In a recent paper [1], the Feynman-Hellmann theorem [2,3]
and semiempirical mass formulas [4,5,1] were used as tools
enabling the prediction of the masses
of a number of as yet undiscovered mesons
and baryons. The major point of the paper [1] is
that one can exploit
regularities in the pattern of known hadron masses
to obtain estimates of the masses of unknown
hadrons. Although results are
obtained within the framework of the constituent quark
model, no explicit Hamiltonian is used.
Therefore, the results given in Ref. [1] are complementary
to calculations which use specific potentials
between quarks to calculate hadron masses.

In this brief report, we extend the considerations of
Ref. [1] in order to (A) predict the mass of the
$\Lambda_b$, (B)
make slightly revised predictions of masses of other
baryons containing one heavy quark, and (C) predict
masses of baryons containing two heavy quarks.
%($c$ or $b$ quarks).
A number of authors have recently
considered  baryons [6--12] containing two heavy quarks
in anticipation of future experiments which may
discover these particles. Again, our work is complementary
to that which uses a specific model, and provides
predictions which do not depend upon any explicit
Hamiltonian.

In Ref. [1], it was shown that, in the
constituent quark model,  the Feynman-Hellmann
theorem can be applied to give useful information
about the masses of mesons and baryons even in systems
with relativistic kinematics. Under plausible
assumptions, application of the  Feynman-Hellmann theorem
leads to the conclusion that the energy eigenvalues
(excluding quark masses) of certain mesons and baryons
are smooth, monotonically
decreasing functions of the parameter $\mu$, given by
$$\mu^{-1} = \sum  m_i^{-1},\eqno(1)$$
where the $m_i$ are the masses of the constituent
quarks. These results were found to hold for ground-state
spin-1 mesons and spin-${3\over 2}$ baryons even in
the presence of the colormagnetic (spin-spin)
interaction between pairs of quarks. On the other
hand, the eigenenergies of spin-0 mesons and
spin-${1\over 2}$ baryons do not necessarily
decrease monotonically with increasing $\mu$.

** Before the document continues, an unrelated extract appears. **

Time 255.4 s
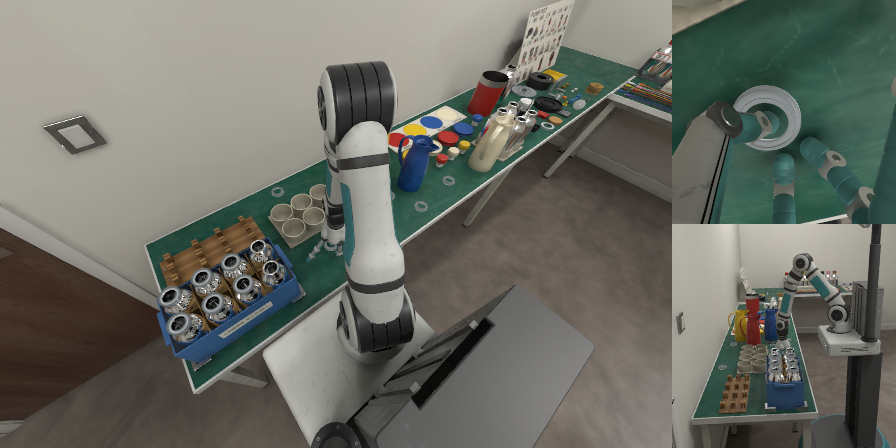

The relation between the eigenenergy $E(12...)$ of
a hadron containing quarks $q_1,q_2,...$
and its mass $M(12...3)$ is
$$M(12...) = E(12...) + \sum_i m_i. \eqno(2)$$
The Feynman-Hellmann theorem is useful in allowing
us to obtain
estimates of $E(12...)$, not $M(12...)$.
Therefore, we can obtain predictions about
hadron masses $M(12...)$  from Eq.\
(2) only if we assume values for the quark masses.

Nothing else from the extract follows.